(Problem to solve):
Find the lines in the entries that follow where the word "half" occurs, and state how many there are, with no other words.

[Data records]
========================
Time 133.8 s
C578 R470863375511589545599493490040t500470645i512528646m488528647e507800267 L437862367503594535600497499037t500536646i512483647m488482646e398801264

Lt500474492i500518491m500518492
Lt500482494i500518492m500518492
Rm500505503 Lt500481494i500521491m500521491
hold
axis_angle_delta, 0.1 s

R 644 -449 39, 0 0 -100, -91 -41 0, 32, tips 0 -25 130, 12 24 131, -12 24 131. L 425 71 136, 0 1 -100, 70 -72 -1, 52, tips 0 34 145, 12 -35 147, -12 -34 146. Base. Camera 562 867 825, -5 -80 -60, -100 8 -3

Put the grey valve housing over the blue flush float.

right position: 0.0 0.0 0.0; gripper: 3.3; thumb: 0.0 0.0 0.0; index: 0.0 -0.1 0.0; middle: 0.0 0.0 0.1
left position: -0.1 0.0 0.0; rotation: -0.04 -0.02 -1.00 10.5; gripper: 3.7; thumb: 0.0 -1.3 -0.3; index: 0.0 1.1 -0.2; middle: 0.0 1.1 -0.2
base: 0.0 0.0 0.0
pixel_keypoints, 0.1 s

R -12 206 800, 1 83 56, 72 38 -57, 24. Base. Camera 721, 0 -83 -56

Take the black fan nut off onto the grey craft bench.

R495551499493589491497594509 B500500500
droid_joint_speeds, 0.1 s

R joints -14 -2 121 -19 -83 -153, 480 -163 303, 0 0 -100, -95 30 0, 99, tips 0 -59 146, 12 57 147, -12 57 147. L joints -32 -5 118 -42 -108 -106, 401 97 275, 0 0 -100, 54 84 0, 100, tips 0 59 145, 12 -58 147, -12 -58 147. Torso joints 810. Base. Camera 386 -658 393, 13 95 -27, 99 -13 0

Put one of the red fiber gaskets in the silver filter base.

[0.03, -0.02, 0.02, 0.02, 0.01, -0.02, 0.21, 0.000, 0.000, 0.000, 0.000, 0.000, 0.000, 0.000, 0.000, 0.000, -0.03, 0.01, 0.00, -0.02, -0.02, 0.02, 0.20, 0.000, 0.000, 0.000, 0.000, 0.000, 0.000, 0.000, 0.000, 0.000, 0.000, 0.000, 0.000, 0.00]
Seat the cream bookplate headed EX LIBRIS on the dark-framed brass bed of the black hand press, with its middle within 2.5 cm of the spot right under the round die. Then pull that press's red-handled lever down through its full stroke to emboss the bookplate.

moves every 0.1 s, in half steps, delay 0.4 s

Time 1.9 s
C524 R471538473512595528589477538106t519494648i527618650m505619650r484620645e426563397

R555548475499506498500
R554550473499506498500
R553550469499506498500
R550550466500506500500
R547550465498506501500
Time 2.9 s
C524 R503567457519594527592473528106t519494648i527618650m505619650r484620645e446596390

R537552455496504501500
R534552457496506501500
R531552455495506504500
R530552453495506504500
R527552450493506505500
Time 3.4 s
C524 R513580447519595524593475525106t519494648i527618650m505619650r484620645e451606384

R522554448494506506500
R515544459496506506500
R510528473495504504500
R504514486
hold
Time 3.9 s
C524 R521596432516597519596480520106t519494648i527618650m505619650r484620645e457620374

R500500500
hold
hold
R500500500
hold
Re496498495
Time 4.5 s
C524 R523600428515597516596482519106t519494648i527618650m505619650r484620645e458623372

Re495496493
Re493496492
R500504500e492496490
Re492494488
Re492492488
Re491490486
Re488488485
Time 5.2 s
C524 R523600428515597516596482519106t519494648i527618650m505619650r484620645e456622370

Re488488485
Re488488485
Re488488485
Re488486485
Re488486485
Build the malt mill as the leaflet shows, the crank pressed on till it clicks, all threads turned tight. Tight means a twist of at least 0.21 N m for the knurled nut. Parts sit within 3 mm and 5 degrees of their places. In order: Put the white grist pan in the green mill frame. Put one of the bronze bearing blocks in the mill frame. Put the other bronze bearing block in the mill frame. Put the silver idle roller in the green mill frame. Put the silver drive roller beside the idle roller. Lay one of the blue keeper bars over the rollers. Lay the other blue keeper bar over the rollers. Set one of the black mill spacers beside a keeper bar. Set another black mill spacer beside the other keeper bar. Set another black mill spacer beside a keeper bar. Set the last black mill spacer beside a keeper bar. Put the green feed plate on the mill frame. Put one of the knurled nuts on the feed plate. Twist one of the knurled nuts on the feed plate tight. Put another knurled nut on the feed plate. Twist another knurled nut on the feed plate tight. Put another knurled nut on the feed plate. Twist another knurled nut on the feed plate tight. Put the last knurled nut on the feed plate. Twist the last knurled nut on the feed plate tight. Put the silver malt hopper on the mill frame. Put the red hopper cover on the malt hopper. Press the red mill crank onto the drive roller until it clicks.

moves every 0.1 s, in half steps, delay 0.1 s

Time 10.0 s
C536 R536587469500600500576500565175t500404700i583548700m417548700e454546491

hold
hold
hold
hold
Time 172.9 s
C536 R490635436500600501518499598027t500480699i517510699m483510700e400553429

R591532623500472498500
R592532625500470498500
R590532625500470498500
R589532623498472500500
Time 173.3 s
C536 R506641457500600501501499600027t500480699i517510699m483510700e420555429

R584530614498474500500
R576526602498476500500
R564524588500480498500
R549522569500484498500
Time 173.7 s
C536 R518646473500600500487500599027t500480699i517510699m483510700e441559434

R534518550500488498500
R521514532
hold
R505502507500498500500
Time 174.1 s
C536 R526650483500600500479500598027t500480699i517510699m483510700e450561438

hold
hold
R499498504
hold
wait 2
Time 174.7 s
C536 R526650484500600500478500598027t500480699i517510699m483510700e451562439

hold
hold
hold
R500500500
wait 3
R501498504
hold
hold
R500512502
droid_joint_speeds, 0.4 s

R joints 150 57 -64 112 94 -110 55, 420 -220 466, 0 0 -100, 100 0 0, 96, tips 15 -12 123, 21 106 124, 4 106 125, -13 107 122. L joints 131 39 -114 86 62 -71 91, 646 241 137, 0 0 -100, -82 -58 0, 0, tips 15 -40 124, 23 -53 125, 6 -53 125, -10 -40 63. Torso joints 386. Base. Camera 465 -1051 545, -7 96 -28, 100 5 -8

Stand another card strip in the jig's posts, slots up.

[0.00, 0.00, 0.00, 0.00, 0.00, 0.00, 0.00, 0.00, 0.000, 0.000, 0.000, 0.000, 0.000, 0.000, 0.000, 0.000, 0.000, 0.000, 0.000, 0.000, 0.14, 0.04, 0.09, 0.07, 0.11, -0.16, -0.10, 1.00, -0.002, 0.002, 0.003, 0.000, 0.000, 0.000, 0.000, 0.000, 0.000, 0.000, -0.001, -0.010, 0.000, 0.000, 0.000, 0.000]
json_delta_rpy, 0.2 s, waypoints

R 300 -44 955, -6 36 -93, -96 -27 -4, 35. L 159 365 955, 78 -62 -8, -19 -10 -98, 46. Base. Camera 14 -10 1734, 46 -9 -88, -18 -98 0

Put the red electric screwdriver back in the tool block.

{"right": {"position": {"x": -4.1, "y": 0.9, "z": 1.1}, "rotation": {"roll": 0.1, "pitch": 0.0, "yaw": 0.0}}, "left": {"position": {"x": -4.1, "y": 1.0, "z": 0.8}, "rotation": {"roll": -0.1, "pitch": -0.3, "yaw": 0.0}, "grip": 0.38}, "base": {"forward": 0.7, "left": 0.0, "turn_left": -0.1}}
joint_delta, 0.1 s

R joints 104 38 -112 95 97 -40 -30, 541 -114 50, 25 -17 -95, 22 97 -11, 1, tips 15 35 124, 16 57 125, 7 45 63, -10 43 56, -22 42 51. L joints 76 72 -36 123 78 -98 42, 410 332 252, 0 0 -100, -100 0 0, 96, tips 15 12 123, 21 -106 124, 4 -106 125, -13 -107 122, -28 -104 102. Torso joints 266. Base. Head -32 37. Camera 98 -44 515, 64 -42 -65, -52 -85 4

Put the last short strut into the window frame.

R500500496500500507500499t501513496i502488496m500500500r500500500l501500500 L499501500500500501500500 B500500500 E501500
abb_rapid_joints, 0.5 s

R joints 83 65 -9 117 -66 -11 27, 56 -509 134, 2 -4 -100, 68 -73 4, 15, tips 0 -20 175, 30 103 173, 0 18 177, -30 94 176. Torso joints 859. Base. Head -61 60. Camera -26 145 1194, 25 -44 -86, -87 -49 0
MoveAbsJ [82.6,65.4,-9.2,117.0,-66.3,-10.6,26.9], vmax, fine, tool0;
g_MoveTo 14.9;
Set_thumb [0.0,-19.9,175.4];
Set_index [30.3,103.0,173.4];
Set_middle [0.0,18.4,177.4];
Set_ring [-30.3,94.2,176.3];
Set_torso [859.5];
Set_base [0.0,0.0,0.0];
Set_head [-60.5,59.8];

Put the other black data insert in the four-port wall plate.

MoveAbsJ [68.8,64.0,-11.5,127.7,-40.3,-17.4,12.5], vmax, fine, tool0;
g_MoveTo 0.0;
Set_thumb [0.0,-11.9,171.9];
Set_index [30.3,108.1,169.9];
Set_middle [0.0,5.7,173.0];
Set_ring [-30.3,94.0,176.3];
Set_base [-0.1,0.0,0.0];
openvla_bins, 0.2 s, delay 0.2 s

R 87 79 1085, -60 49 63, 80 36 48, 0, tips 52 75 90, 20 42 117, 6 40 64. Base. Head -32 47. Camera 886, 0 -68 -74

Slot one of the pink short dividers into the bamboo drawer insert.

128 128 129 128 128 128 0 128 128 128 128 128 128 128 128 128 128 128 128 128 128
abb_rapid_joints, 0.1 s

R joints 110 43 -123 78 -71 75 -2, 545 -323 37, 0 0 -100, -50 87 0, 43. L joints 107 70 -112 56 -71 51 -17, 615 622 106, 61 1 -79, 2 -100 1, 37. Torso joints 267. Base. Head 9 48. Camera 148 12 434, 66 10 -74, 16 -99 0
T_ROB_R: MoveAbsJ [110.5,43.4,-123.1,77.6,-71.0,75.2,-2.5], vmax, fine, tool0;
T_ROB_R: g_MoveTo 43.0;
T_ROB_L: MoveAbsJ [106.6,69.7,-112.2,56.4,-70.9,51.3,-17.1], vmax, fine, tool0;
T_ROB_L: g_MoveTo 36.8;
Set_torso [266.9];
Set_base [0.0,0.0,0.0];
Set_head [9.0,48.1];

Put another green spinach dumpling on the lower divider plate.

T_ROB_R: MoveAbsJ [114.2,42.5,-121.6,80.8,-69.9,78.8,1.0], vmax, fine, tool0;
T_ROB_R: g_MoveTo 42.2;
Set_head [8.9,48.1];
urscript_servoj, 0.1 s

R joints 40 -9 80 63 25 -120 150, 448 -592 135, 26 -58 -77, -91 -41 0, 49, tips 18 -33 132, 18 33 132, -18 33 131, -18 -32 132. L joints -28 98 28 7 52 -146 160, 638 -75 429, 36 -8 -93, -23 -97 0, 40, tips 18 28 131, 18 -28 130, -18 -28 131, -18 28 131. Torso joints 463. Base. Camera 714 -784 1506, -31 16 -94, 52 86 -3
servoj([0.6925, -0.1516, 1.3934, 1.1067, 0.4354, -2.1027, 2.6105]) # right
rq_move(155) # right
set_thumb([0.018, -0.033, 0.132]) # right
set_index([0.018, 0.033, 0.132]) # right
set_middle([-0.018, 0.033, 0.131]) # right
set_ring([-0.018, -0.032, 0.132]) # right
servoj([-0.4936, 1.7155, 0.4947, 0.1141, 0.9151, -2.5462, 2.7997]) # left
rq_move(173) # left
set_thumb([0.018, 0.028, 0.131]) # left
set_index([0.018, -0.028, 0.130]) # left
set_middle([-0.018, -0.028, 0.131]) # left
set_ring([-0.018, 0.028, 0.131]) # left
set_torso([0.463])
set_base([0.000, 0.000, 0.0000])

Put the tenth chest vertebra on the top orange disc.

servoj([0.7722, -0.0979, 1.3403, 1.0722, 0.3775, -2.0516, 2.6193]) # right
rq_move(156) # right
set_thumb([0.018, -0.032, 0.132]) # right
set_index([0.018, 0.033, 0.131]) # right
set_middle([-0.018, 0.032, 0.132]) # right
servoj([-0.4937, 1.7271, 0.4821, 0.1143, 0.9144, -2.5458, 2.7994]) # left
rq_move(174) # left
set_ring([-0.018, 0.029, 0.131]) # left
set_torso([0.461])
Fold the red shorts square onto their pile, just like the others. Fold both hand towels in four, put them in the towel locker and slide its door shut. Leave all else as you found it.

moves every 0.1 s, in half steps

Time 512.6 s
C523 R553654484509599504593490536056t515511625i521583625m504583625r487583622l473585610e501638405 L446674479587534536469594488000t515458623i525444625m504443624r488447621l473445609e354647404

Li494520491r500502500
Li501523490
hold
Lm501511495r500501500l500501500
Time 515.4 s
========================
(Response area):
3